AI in Supply Chain: Optimisation & Resilience Under Pressure

Beyond the Blip: How AI is revolutionizing Supply‍ Chain Planning & Response

For decades, supply chain⁣ planning has been a delicate balancing act – forecasting demand, managing inventory, and reacting to disruptions. But conventional ​methods, reliant on past data and frequently enough lagging indicators, are‍ increasingly proving inadequate in today’s volatile market. The result?⁣ Missed opportunities,wasted stock,and a frustrating inability to capitalize on fleeting trends. As a veteran of supply ⁢chain optimization, I’ve seen firsthand⁢ the ‍limitations⁣ of thes approaches, and the transformative potential of‌ modern AI.
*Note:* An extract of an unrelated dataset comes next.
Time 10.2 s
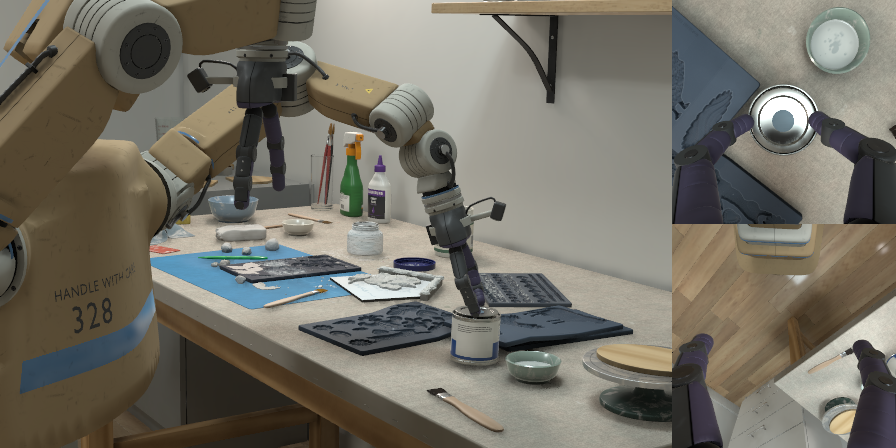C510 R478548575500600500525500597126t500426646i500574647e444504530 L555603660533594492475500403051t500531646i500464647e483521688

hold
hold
This article dives into how companies ⁤are leveraging Artificial Intelligence -‌ from established machine learning to ⁣the exciting new frontiers of generative​ and agentic AI – to build more agile, responsive, and ‌ultimately, more ​profitable supply chains.
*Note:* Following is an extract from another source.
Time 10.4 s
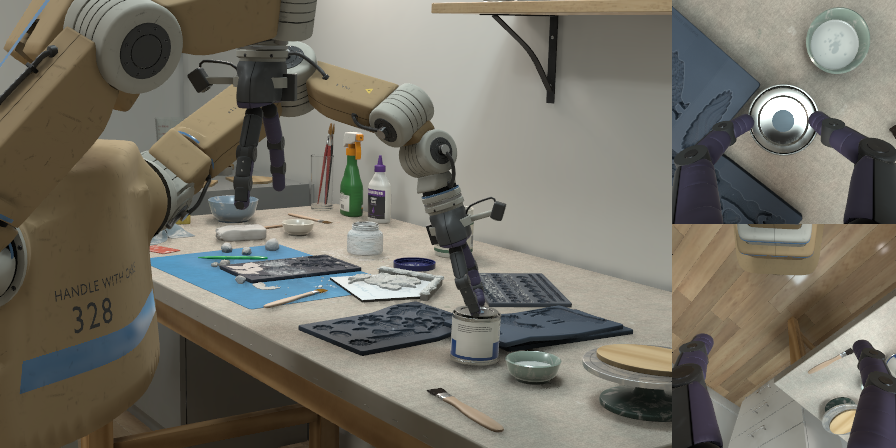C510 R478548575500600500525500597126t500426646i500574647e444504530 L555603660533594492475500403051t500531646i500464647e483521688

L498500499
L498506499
The Problem with Planning: Why‍ Traditional Methods Fall Short

The core ‌issue lies in timing. Many⁣ organizations operate on monthly planning cycles. While ⁣seemingly reasonable, ‍this creates a critical⁣ delay. As Blue Yonder’s Jonathon Bowes points​ out, “it takes‌ a minimum of three cycles of data to confirm a ‌trend ‍is not just a blip…that makes it three months before you detect a trend and you’ve missed the summer.”

Think about it: seasonal spikes,viral ⁤product trends,unexpected competitor promotions – these opportunities can evaporate before a traditional planning process⁤ even registers them. This leads to overstocking of items that lose‍ relevance, or worse,⁣ stockouts when demand surges.the financial impact -⁣ write-offs, discounts, lost sales – is significant.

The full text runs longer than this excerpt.